Everything you describe is "evidence of a blown head gasket."

Two tests, pick one.

Put a cooling system pressure tester on the radiator neck. Start the engine. If the system pressurizes as soon as it's running, before it even starts warming up, you have a blown head gasket.

A compression test will also let you know for certain.
I should have stated the usual signs of a blown headgasket. There is no; smoking or steaming from the exhaust, no milkshake looking oil or coolant, loss of power.

I did try the cooling system pressure test with an Autozone loaner tool. No results. I believe this vehicle has a very small leak that takes awhile to blow the hose off.

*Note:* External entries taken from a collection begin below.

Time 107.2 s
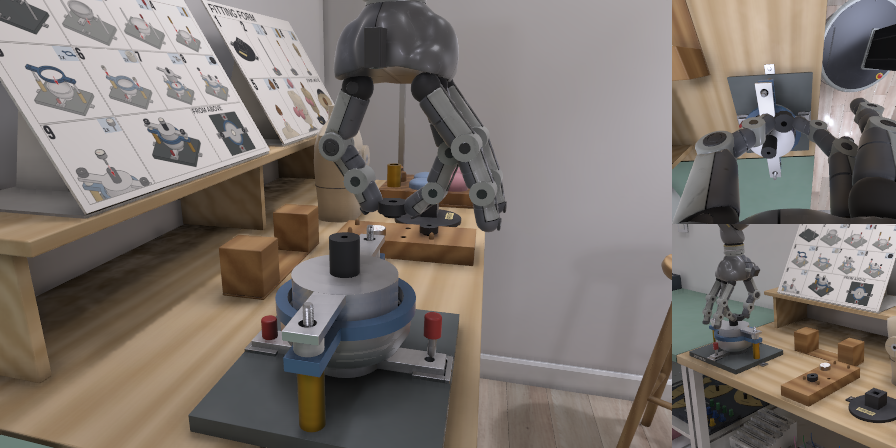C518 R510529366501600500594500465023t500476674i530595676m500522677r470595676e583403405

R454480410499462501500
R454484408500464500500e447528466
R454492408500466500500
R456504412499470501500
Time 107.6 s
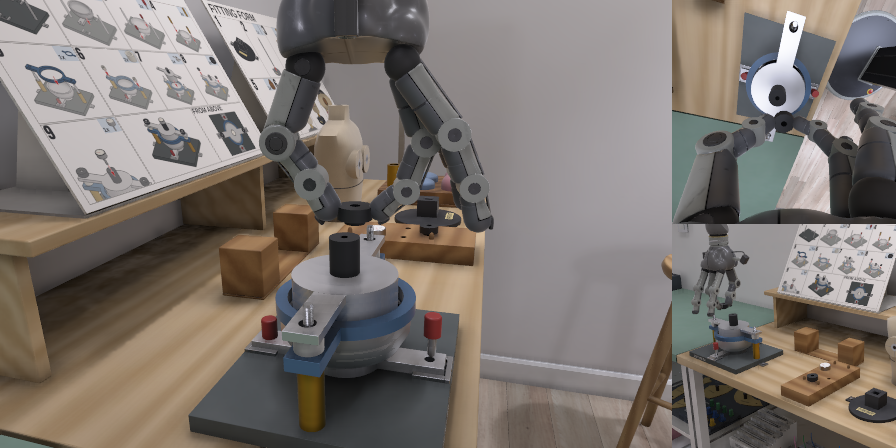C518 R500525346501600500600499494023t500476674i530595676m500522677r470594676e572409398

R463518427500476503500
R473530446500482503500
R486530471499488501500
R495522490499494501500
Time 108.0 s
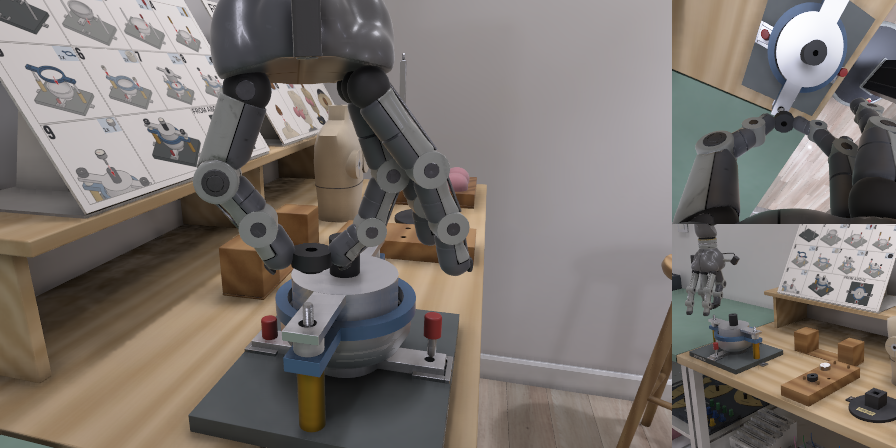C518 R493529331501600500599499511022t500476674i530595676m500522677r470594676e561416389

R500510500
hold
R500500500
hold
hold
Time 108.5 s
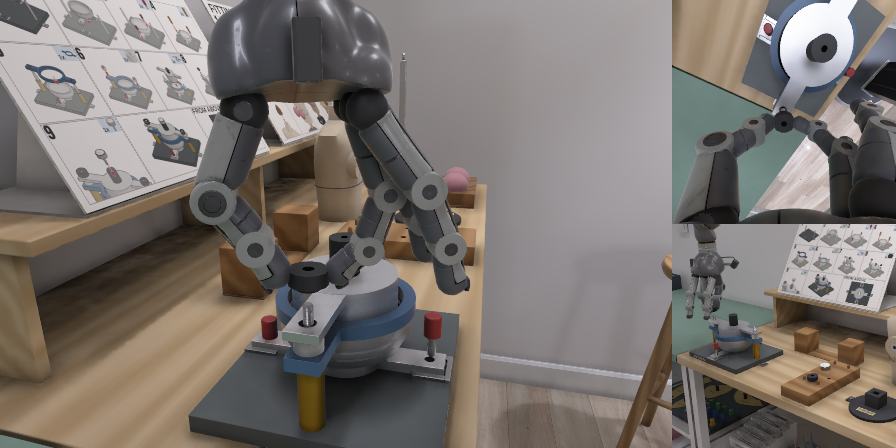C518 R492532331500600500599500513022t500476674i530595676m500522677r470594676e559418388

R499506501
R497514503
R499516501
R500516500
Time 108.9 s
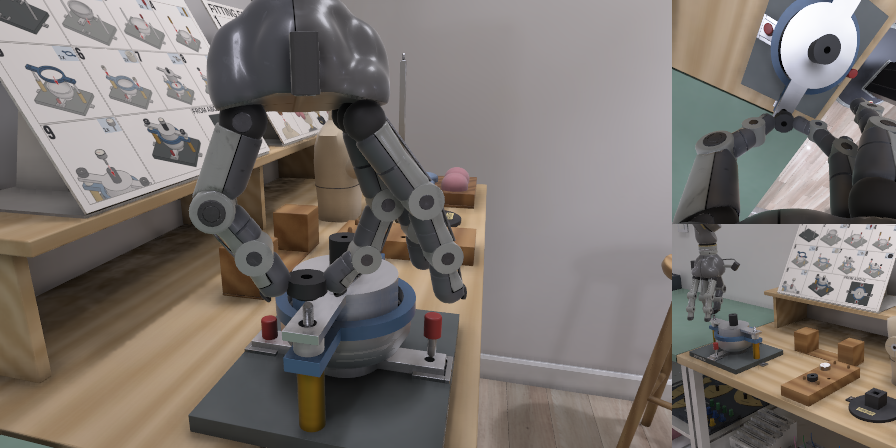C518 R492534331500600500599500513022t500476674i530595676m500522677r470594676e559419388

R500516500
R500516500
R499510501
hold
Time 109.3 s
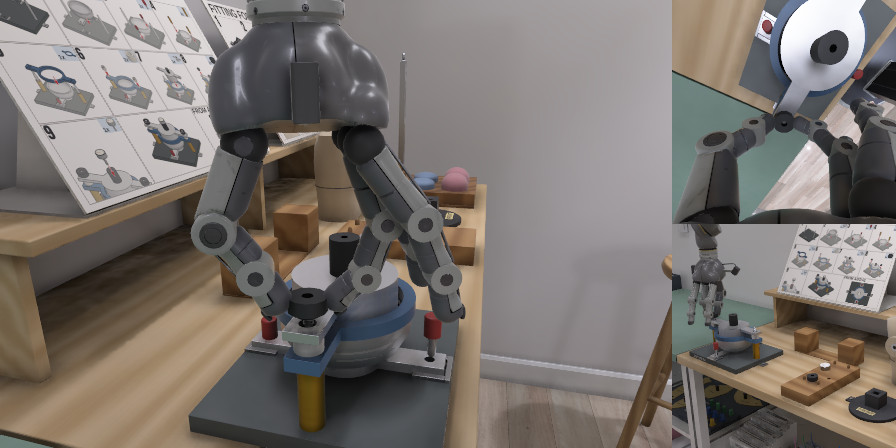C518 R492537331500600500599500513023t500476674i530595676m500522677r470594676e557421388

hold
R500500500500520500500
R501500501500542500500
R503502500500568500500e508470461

It blows my mind that GM designs a vehicle that blows the hose off before the 16 psi cap bleeds the pressure off.

I'm skeptical that pulling the plugs and doing a compression or leakdown test will show anything. A pinhole leak is not going to bleed off much psi or %.

I don't have GM experience but plenty of shade tree mechanicing. What's puzzling is how it blows the hose after parking. Maybe because there's no electric fan to run once the engine is shut off. The other puzzling part is why don't air bubbles show up inside the radiator cap neck or coolant tank while running once warmed up?
 

Last edited by handyandyfl; 07-05-2016 at 06:24 PM.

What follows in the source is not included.